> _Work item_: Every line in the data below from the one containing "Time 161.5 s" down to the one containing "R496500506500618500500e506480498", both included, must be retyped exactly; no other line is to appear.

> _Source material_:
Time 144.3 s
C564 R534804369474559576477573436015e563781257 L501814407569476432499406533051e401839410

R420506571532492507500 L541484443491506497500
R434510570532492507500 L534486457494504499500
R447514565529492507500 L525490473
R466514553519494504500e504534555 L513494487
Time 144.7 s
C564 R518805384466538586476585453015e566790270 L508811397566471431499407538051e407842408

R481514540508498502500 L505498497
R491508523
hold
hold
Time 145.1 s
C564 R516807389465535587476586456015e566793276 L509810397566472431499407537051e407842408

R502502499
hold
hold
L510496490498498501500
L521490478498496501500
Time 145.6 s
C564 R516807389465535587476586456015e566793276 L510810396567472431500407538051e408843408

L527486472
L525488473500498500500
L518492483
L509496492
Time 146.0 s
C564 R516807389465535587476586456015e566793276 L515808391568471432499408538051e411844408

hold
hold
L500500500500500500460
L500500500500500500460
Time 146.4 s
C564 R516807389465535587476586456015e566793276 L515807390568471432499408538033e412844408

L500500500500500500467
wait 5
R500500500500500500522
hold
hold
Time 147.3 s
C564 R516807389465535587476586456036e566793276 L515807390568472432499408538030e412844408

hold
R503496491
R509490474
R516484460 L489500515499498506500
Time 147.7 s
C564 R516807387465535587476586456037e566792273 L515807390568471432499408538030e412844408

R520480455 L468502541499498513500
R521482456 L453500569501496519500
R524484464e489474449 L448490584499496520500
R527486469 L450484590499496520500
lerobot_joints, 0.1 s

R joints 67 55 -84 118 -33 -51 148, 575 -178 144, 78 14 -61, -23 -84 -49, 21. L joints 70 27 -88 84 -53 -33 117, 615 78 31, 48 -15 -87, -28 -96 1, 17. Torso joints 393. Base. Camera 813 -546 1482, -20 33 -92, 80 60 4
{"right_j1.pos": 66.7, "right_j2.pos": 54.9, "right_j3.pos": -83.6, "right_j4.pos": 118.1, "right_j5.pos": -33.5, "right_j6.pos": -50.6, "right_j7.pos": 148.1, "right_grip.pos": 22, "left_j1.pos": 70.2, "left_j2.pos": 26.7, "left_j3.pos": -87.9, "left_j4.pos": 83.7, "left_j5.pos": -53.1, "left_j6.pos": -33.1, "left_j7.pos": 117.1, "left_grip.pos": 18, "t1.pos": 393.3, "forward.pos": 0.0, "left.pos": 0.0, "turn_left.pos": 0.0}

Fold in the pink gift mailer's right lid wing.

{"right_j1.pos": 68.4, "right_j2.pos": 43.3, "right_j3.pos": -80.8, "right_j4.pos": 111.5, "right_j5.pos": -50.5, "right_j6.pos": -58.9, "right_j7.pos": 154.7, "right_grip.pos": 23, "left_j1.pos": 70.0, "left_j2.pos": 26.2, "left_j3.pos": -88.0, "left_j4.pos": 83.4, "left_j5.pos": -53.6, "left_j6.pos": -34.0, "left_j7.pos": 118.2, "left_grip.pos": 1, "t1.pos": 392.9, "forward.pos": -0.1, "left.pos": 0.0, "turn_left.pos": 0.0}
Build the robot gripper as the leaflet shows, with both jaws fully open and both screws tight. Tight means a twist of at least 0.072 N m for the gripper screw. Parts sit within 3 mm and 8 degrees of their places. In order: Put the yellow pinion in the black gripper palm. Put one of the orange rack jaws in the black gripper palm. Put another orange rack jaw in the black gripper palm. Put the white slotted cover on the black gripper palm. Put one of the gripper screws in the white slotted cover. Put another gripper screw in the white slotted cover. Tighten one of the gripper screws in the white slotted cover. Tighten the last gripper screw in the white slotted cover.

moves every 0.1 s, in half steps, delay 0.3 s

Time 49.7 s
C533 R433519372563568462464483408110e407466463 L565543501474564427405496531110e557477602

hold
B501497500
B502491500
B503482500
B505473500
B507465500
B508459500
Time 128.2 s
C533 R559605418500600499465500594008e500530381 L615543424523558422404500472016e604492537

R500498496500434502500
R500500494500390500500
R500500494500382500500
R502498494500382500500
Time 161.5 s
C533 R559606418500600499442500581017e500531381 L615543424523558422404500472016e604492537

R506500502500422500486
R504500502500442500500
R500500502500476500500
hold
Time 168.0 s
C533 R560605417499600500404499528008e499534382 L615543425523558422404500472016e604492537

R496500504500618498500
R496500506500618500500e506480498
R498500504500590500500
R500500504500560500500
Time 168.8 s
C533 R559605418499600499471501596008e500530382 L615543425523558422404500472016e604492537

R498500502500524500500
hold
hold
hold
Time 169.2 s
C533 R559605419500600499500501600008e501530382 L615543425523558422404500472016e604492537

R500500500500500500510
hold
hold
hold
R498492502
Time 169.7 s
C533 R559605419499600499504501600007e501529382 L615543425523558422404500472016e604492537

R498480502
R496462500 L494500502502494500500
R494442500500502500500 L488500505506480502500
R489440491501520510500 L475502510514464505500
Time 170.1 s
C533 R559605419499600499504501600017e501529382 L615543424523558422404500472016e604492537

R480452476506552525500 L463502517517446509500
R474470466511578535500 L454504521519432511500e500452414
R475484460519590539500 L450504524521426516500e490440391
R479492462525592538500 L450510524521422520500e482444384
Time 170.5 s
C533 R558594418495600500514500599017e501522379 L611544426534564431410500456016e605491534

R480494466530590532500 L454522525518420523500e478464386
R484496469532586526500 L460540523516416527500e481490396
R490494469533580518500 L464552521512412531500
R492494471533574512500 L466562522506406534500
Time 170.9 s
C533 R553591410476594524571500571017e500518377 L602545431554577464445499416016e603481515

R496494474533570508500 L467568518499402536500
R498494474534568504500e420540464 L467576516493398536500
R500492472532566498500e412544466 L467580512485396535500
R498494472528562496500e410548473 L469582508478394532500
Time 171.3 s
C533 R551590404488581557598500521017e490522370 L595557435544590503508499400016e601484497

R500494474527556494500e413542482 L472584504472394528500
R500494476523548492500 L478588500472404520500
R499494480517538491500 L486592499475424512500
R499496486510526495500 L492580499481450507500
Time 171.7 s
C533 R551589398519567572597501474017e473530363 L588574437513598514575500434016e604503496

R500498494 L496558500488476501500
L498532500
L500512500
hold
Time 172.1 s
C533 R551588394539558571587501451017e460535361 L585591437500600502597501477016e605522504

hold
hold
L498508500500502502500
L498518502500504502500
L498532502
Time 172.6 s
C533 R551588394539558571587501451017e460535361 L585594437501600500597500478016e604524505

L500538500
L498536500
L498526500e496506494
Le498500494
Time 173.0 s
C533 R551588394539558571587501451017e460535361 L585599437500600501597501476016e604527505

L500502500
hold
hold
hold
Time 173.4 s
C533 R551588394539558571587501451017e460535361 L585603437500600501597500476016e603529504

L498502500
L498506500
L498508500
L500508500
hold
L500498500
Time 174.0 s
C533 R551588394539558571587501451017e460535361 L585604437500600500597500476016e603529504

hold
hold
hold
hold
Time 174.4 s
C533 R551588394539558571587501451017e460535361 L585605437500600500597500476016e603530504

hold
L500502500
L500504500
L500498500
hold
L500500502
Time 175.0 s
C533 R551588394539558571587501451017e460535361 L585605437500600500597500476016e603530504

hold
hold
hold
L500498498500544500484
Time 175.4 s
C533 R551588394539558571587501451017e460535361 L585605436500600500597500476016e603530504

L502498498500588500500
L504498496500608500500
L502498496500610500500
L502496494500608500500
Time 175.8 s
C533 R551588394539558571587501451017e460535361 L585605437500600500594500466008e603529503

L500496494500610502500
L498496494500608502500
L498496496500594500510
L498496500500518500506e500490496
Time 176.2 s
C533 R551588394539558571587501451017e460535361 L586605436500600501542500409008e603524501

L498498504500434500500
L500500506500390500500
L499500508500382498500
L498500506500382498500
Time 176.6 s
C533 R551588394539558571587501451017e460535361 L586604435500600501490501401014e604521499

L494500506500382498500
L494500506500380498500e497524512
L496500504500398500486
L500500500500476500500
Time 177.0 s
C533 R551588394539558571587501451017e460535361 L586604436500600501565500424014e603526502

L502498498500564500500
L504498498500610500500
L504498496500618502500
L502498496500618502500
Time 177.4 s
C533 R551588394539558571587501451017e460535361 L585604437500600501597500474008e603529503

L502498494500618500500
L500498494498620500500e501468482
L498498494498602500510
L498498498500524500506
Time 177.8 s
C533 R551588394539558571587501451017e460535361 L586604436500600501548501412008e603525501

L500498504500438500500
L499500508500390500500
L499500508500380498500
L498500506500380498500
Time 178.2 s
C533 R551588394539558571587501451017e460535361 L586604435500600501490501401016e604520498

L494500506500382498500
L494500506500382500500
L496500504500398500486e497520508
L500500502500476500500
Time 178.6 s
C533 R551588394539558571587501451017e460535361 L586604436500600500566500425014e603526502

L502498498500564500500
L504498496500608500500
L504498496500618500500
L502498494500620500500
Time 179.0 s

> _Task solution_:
Time 161.5 s
C533 R559606418500600499442500581017e500531381 L615543424523558422404500472016e604492537

R506500502500422500486
R504500502500442500500
R500500502500476500500
hold
Time 168.0 s
C533 R560605417499600500404499528008e499534382 L615543425523558422404500472016e604492537

R496500504500618498500
R496500506500618500500e506480498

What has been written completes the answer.